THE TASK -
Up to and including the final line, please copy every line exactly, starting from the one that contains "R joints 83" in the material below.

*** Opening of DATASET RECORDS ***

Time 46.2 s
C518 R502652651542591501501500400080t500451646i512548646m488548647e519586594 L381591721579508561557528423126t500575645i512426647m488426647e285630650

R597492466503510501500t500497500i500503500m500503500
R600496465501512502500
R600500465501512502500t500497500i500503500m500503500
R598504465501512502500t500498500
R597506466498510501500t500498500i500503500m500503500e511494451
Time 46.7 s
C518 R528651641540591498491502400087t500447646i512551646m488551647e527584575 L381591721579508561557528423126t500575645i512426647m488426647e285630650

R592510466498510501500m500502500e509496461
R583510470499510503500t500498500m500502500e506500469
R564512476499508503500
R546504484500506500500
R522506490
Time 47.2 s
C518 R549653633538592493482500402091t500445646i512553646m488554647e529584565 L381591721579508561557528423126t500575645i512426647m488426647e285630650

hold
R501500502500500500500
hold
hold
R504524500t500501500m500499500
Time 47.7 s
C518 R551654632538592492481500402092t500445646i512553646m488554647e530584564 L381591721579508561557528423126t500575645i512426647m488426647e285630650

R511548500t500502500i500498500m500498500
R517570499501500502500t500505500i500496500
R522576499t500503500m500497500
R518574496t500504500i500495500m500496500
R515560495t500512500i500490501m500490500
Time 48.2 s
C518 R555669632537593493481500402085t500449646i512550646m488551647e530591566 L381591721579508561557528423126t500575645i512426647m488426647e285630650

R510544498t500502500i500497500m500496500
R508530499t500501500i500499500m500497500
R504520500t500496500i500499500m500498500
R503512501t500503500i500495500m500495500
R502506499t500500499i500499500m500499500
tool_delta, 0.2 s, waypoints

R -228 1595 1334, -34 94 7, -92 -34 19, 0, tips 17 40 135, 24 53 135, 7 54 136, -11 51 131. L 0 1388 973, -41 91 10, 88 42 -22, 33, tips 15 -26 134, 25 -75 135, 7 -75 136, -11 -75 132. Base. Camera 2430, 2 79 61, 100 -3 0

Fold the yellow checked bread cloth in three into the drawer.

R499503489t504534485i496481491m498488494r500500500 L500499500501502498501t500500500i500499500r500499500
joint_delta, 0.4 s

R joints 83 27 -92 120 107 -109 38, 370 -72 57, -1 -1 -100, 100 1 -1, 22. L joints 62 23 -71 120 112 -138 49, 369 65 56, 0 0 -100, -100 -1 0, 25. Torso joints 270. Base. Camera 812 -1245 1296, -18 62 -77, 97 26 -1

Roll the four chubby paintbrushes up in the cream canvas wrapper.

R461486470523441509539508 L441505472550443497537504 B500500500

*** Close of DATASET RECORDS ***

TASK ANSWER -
R joints 83 27 -92 120 107 -109 38, 370 -72 57, -1 -1 -100, 100 1 -1, 22. L joints 62 23 -71 120 112 -138 49, 369 65 56, 0 0 -100, -100 -1 0, 25. Torso joints 270. Base. Camera 812 -1245 1296, -18 62 -77, 97 26 -1

Roll the four chubby paintbrushes up in the cream canvas wrapper.

R461486470523441509539508 L441505472550443497537504 B500500500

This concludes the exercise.